The basic premise of McGonigal’s book is that we can address social problems through the mechanisms of gaming because gaming offers strong psychological advantages in generating happiness and a sense of meaning in our lives. The first part of this book offers a number of interesting concepts for us to address. I’ll just point to a few:
- unnecessary obstacles
- intrinsic reward
- flexible optimism
- prosocial emotions
- vicarious pride (naches)
I am going to write about two of these: one that relates to my life and one that presumably connects to yours. The first has to do with fiero and naches. As McGonigal says “Fiero is what we feel after we triumph over adversity. You know it when you feel it—and when you see it. That’s because we almost all express fiero in exactly the same way: we throw our arms over our head and yell.” Naches is a similar feeling of pride but one that you feel when someone who have supported or mentored succeeds. I spend the Memorial Day weekend driving my 13 year-old son back and forth to Pennsylvania for a soccer tournament. As it turns out, they won the tournament when he scored an overtime goal. It’s a moment familiar to fans and athletes at all levels, a moment when we all expressed ourselves exactly as McGonigal describes. There are very few times when we get the opportunity to have the kind of experience my son had. Whatever accomplishments I’ve had in my life, I’ve never had a moment quite like that, mostly because regular life rarely offers such definitive moments of victory. However I did experience naches in that moment, and that is a more common experience for me as a teacher. Naches helps make teaching a meaningful and rewarding profession. Maybe you have had such an experience at some point. McGonigal’s argument is that we need to capitalize on this psychological advantage and structure our lives with gaming principles that will help us to encounter it more often. I wonder if you have any ideas as to how that can happen.

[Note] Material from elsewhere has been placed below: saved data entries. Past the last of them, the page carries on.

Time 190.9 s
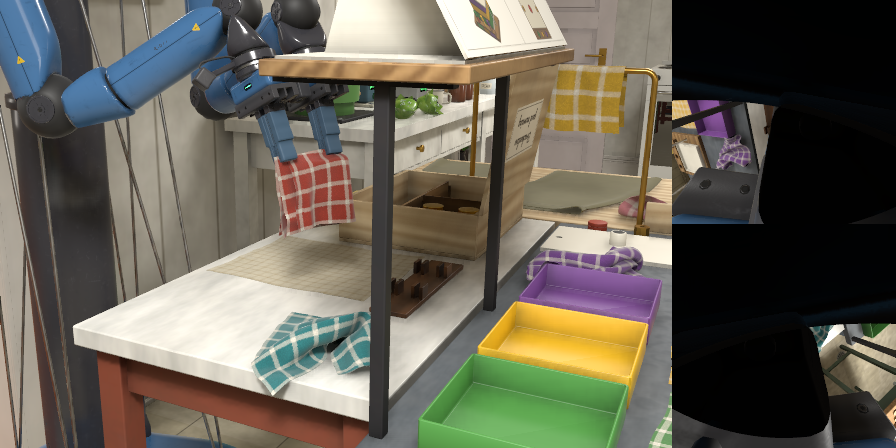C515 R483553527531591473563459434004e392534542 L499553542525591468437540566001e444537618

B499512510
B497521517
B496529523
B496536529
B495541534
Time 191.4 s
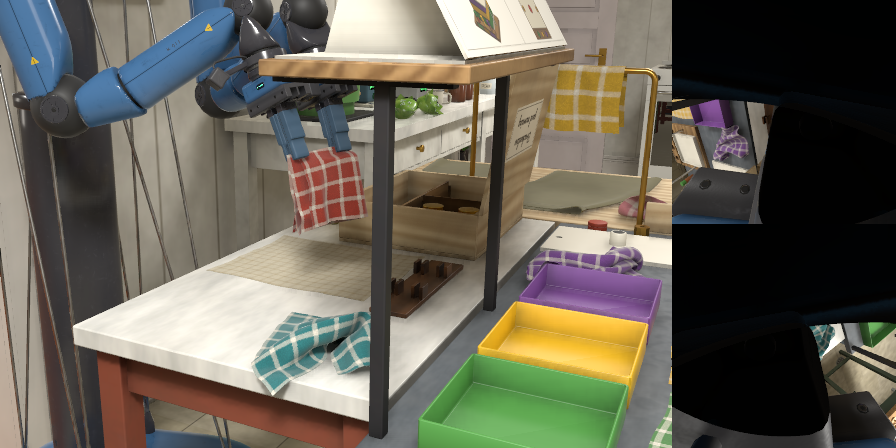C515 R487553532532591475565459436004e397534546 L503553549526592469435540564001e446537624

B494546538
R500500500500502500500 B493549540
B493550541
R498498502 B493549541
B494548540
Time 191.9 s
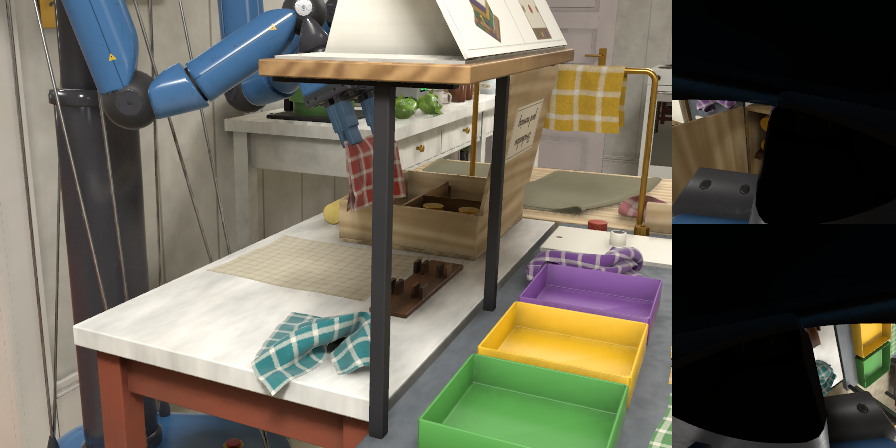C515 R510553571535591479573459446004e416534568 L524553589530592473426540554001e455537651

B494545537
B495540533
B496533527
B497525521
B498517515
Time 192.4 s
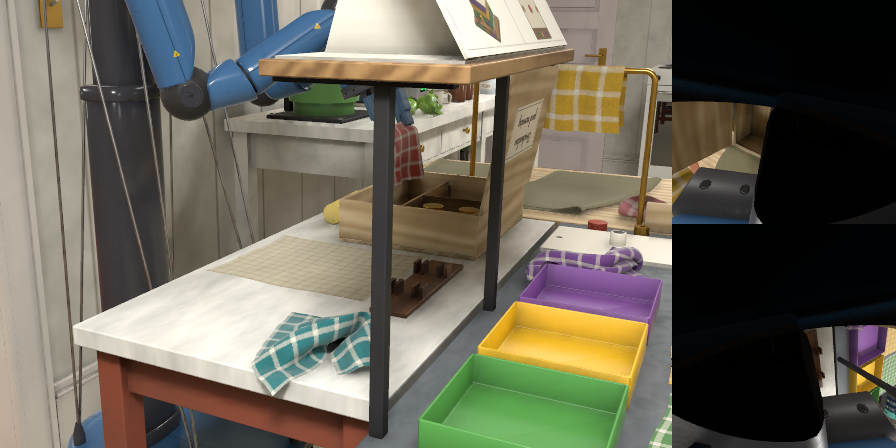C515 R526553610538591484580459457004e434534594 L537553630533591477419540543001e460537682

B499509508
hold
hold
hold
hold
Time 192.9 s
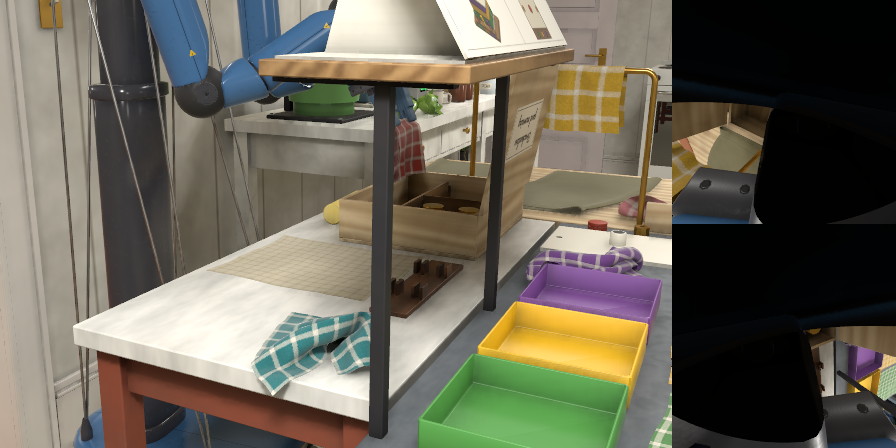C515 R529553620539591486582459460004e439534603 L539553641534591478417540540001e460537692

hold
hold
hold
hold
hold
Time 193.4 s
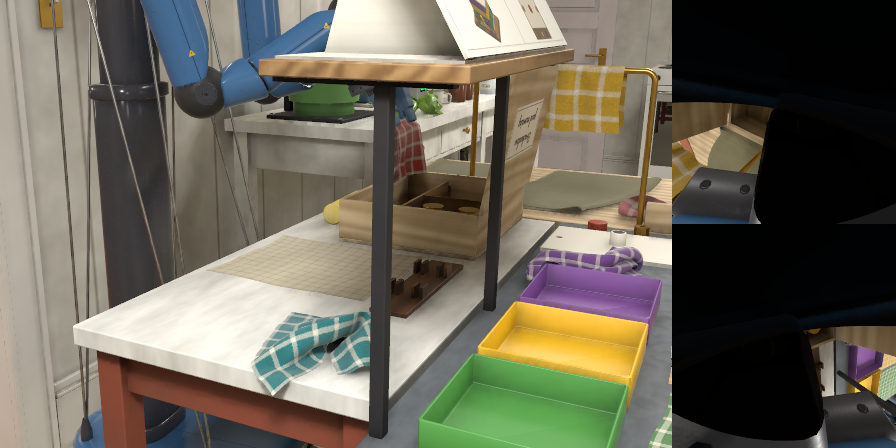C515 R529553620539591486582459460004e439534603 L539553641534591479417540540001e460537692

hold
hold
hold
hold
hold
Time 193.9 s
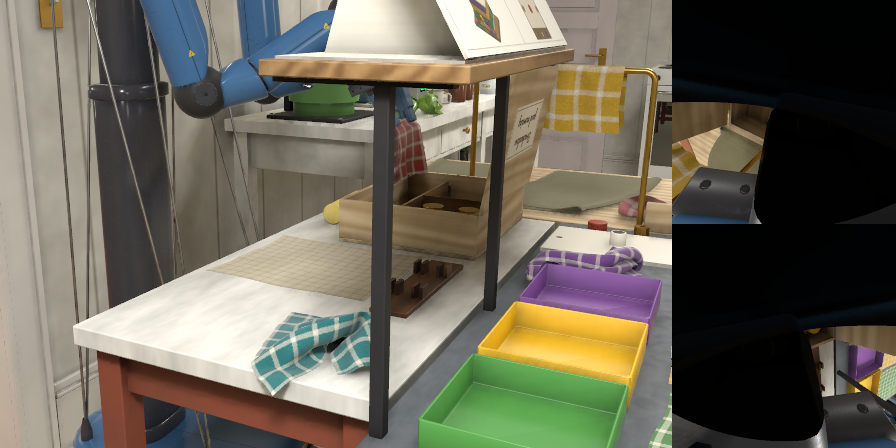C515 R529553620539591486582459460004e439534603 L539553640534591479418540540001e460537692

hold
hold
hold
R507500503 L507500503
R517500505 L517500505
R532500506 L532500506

The other point I want to discuss is related to the principle of intrinsic rewards. McGonigal writes:
One well-known study conducted at the University of Rochester, published in 2009, neatly upturns one of the most common assumptions about how happiness works. Researchers tracked 150 recent college graduates for two years, monitoring their goals and reported happiness levels. They compared the rates at which the graduates achieved both extrinsic and intrinsic rewards, with self-reported levels of well-being and life satisfaction. The researchers’ unequivocal conclusion: “The attainment of extrinsic, or ‘American Dream,’ goals—money, fame, and being considered physically attractive by others—does not contribute to happiness at all.” In fact, they reported, far from creating well-being, achieving extrinsic rewards “actually does contribute to some ill-being.” If we let our desire for more and more extrinsic rewards monopolize our time and attention, it prevents us from engaging in autotelic activities that would actually increase our happiness.
On the other hand, in the same study the University of Rochester researchers found that individuals who focused on intrinsically rewarding activity, working hard to develop their personal strengths and build social relationships, for example, were measurably happier over the entire two-year period completely regardless of external life circumstances like salary or social status.
In your intros, many of you indicated that you are headed toward graduation. I wonder what you make of this study. While I think there’s an important point here, I want to complicate this slightly. There are some “extrinsic” or material goals that are clearly necessary for happiness. If you are continually worried about having enough money to make ends meet then that is obviously going to be an issue. And many Americans (to say nothing of people around the world) find themselves in that situation. On the other hand, as The Beatles famously sang, “money can’t buy me love.”
The concept of autotelic activities is a little tricky to define. McGonigal tries to differentiate gaming as an intrinsically rewarding activity from extrinsic rewarding activities such as drug use and consumerism. I don’t see it as that simple. I think gaming can become the kind of “external shortcut” to happiness that McGonigal warns against. However, I do think there can be a difference between the more superficial pleasure of the gaming experience and a deeper happiness that might come from achieving goals one finds meaningful within a game. Maybe it seems foolish or even delusion to experience gaming achievements as meaningful, but perhaps, for gamers who see themselves working meaningless dead-end jobs, gameplay offers a sense of purpose otherwise absent in their lives.
All of you will be graduating fairly soon, so I wonder what you make of the Rochester study and McGonigal’s adoption of the principle of intrinsic rewards to argue for the benefits of gaming.